The majority of people have never heard of the term ‘motor speech’, let alone know what it means.
For starters, speech refers to the sounds we make in a particular language. Speech is a motor act that uses more than a hundred different muscles. Picture a pathway from your brain that branches to the muscles of your lungs, neck, and face (like an upside down tree). When a person decides to say a word, there is one specific pathway that “lights up” (or is activated) as they are coordinating the muscles and structures used to say that specific word.

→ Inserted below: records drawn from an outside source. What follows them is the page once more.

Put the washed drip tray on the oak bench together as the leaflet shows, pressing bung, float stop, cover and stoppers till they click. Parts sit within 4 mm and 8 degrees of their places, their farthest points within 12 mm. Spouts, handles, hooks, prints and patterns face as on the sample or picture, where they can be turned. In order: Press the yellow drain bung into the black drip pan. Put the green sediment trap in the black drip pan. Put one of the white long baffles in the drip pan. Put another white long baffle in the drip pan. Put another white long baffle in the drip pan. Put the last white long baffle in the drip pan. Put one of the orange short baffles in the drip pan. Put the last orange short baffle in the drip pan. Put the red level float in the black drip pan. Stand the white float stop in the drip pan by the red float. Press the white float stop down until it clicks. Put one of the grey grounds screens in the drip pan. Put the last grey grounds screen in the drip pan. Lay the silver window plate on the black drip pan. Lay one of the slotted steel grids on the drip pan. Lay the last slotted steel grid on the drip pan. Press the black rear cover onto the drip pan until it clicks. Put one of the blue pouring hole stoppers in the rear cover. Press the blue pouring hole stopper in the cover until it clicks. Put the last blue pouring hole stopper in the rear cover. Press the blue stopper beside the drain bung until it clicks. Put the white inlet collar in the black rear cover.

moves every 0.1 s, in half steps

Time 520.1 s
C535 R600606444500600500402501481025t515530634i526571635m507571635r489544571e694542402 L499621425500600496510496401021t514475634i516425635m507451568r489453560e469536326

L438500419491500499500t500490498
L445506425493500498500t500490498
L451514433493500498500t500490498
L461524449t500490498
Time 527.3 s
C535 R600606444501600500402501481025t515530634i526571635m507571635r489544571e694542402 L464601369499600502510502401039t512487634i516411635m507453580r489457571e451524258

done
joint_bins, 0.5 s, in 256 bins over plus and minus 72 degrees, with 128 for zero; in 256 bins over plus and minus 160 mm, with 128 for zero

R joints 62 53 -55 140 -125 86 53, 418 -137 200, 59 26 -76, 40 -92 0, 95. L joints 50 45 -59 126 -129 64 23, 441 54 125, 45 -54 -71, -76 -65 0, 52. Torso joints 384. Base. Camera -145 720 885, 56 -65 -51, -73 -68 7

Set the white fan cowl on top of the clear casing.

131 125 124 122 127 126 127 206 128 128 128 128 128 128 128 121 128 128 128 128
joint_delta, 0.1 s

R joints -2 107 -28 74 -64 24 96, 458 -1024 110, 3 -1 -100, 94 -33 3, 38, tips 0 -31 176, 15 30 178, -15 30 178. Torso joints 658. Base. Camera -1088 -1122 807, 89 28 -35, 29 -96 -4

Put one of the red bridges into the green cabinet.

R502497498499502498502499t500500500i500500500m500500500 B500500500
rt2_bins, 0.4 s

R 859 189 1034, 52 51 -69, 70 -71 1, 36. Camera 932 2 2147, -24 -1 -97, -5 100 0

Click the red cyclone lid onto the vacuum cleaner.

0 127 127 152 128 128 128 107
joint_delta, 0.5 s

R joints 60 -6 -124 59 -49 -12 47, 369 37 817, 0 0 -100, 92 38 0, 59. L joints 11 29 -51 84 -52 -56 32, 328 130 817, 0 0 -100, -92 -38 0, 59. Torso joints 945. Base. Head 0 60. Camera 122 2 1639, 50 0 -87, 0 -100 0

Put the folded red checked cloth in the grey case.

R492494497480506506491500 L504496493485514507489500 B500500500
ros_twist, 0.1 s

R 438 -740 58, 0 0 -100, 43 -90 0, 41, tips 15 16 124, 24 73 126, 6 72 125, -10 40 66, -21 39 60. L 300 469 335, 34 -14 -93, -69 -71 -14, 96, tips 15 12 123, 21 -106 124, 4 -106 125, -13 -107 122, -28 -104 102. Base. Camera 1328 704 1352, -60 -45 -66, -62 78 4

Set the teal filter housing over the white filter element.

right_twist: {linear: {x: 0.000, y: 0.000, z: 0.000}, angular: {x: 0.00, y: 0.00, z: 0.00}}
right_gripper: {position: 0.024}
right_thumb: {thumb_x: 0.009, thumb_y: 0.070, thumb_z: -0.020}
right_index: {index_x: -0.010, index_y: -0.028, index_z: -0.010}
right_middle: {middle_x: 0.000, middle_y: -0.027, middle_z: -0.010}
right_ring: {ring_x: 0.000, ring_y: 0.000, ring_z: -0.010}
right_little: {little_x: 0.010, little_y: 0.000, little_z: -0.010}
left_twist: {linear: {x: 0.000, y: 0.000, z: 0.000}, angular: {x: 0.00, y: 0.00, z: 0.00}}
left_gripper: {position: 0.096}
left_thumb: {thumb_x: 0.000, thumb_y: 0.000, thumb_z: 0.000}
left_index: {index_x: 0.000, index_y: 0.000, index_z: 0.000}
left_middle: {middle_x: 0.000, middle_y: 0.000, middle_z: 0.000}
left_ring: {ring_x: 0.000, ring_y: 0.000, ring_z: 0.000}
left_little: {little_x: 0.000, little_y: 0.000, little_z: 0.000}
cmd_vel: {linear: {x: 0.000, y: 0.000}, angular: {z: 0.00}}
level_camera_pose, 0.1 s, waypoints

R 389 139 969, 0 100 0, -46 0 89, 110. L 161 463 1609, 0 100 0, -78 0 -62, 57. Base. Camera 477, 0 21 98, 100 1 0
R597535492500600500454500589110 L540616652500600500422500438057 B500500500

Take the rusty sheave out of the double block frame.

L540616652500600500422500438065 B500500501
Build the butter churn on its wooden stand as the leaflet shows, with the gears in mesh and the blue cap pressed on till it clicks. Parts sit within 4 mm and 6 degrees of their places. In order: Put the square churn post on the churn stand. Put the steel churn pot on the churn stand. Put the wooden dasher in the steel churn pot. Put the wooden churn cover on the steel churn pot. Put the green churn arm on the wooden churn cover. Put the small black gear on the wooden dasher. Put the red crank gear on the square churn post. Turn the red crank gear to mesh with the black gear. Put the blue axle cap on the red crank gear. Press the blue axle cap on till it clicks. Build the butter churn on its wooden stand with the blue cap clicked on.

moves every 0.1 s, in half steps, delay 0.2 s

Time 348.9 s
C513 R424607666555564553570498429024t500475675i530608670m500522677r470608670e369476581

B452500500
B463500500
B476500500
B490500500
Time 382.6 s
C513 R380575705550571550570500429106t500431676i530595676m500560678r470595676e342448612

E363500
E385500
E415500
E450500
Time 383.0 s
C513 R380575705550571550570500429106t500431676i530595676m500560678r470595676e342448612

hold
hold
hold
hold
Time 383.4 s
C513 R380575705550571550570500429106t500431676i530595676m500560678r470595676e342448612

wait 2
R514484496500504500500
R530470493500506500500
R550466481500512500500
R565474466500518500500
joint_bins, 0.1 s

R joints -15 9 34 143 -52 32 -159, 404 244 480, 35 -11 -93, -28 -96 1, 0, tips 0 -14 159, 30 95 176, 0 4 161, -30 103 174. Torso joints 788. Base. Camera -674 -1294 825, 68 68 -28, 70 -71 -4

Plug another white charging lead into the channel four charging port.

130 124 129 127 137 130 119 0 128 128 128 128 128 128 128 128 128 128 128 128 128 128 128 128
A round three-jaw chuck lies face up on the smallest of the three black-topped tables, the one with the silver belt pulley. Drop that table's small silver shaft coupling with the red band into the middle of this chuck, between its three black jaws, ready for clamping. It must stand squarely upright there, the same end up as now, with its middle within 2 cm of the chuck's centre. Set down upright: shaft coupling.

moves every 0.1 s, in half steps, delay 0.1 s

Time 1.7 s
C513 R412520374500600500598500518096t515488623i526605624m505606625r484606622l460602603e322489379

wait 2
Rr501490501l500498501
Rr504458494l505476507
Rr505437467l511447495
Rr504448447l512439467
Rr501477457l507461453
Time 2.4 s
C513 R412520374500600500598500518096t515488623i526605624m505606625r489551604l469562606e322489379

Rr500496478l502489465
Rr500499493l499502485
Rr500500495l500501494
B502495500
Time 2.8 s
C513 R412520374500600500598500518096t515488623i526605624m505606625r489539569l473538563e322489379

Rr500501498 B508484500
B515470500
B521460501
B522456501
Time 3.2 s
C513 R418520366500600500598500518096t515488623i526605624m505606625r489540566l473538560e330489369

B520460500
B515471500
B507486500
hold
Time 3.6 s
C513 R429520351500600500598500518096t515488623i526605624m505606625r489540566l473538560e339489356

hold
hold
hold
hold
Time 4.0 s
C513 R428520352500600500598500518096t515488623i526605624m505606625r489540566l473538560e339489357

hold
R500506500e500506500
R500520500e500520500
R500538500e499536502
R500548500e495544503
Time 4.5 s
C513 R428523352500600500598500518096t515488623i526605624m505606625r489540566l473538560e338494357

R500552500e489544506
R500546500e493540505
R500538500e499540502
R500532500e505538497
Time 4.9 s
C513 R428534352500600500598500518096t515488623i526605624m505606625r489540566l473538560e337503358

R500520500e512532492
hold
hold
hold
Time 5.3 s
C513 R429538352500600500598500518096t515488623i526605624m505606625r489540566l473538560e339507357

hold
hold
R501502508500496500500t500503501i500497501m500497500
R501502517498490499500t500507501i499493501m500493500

For children with motor speech difficulties, a specific pathway for a sound or word may not yet exist, or it might be a bit mixed up. A speech-language pathologist can help develop these pathways so that children with motor speech disorders can learn to say a word or phrases as easily and as automatically as the rest of us.
Motor speech disorders look differently from child to child but some common characteristics are listed below:
- Did not coo or babble as an infant
- First words are late and they may be missing sounds
- Uses a limited number of consonants and vowels
- Difficulty combining sounds to make words
- Errors may be inconsistent
- Understands language much better than they can speak it
- Difficulty imitating speech OR
- Imitated speech is much clearer than spontaneous speech
- Speech looks difficult—groping or extraneous movements are observed when trying to say a specific sound/word
- Speech is harder to understand as the word or phrase length increases or as a listener is less familiar with the child
- Sounds choppy, monotonous, or stresses the wrong syllable/word
If you think your child might have a motor speech disorder, it is important to have them assessed by a speech-language pathologist with knowledge and experience in this area.